La colère était un occultiste de longue date, et le contexte complet derrière Un temple du plaisir est ésotérique, mais la beauté du film est qu’il est ravissant, peu importe ce que vous savez ou si vous le prenez au sérieux. De même, les années 1953 Eaux d’artifice (un jeu de mots sur « feux d’artifice », le terme français pour les feux d’artifice) aurait pu être idiot et sans substance dans les mains d’un réalisateur moindre. Mais alors qu’Anger suit une femme bien habillée à travers un jardin italien labyrinthique, le film crépite de mystère et de signification. La photographie monochromatique teintée de bleu transforme l’eau scintillante de la fontaine en scintillements de lumière d’un autre monde, et le casque à plumes que la femme porte semble briller lorsqu’elle descend un escalier dans le jardin. Son voyage, en parfaite conversation rythmique avec « l’Hiver » de Vivaldi, la conduit dans cette fontaine, et le moment où elle disparaît dans l’eau étincelle avec ce mélange parfait de surprise et d’inévitabilité. Comme un feu d’artifice éclatant, l’eau (Eau en français) permet à cette femme un sentiment de libération ; comme le suggère le critique Scott MacDonald dans Un cinéma critiquec’est une « explosion de plaisir et de liberté ».

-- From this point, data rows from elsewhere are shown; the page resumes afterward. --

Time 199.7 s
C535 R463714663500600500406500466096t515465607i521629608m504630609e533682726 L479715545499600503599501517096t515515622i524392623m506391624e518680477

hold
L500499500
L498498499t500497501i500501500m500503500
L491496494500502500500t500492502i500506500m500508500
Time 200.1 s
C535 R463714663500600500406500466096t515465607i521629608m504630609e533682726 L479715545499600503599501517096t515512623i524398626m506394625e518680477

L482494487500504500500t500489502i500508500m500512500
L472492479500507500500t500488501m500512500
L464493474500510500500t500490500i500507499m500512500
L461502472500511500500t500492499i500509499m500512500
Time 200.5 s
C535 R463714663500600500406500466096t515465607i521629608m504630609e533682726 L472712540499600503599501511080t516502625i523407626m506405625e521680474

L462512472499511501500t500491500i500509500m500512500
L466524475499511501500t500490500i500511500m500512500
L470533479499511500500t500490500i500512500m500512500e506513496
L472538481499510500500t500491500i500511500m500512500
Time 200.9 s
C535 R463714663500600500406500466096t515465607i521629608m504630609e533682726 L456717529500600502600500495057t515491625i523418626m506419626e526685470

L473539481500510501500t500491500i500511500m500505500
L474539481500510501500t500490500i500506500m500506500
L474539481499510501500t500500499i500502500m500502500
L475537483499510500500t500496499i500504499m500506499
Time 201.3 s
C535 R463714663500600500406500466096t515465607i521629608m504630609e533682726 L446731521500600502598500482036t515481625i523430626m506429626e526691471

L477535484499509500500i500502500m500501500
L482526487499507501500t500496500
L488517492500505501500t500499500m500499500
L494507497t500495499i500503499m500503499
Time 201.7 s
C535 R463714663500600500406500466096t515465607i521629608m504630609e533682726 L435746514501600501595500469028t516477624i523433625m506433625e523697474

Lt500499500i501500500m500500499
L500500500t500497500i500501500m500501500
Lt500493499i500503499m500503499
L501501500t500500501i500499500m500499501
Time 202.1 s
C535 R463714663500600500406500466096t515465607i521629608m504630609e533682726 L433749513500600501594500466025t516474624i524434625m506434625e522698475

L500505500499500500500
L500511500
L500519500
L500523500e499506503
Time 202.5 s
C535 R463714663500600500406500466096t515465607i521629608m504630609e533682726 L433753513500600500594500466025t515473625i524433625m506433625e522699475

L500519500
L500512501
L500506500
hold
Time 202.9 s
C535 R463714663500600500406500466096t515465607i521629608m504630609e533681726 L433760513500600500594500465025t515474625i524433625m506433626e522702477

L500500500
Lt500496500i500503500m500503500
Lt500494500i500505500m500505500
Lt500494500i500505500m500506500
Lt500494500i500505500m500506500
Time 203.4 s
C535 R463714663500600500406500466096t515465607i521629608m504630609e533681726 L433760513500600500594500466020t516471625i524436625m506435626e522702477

« Scorpio Rising » est un classique d’avant-garde

kenneth colère scorpion ascendant
Image via Puck Film Productions

Peut-être le meilleur film d’Anger, et certainement son plus influent, est celui de 1964 Ascension du Scorpion. Sur une bande-son de succès rock n’ roll dorés des années 50, Ascension du Scorpion commence par observer, dans des détails presque fétichistes, la façon dont les motards entretiennent leurs motos et soignent leur apparence. Il renforce à la fois la James Dean/Marlon Brando mythe et le subvertit de manière ludique, associant le bricolage mécanique de leurs vélos bien-aimés à une chanson d’amour coquette sur une poupée à remonter avant de montrer ces hommes enfilant essentiellement des costumes. Mais petit à petit, Anger ajoute des détails plus rebutants au montage. Le comportement des motards devient plus agressif et érotique, aboutissant à ce qu’ils frottent de la moutarde sur l’entrejambe d’un mec. Le motard principal, le Scorpion titulaire, est associé à Jésus, puis à Hitler. Un rituel commence à prendre forme, impénétrable pour nous autres étrangers. Bientôt, l’imagerie nazie devient plus fréquente ; les lumières deviennent sinistres et inquiétantes ; la musique réconfortante des années 50 est interrompue par des cris et des moteurs rugissants.

Tout cela mène, comme le dit le tatouage au bras d’un motard, à « l’oubli béni et béni ». En tant que déclaration artistique, c’est provocateur jusqu’à l’antagonisme – même aujourd’hui, l’utilisation par Anger de l’imagerie nazie en dérange certains. Mais non seulement est Ascension du Scorpion extrêmement puissant en soi, mais il projette également l’une des ombres les plus longues de tous les courts métrages du XXe siècle. L’ADN de Ascension du Scorpion peut être trouvé non seulement dans le cinéma queer de Waters et Haynes, mais dans certains des médias les plus emblématiques des 50 dernières années. Son éclairage dépaysant se retrouve dans le travail de Nicolas Winding Refn, un adepte de la colère qui a interviewé l’homme lui-même ; sa fragmentation surréaliste des années 50 rappelle au spectateur David Lynch; son utilisation parfaite de la musique, montée au rythme de l’action mais pas précise à l’ancienne, se ressent non seulement dans Martin Scorsese‘s films mais l’ensemble du support de la vidéo musicale. Avec un seul film, la place de Kenneth Anger au panthéon du cinéma américain serait assurée ; heureusement pour nous, il y a tellement plus.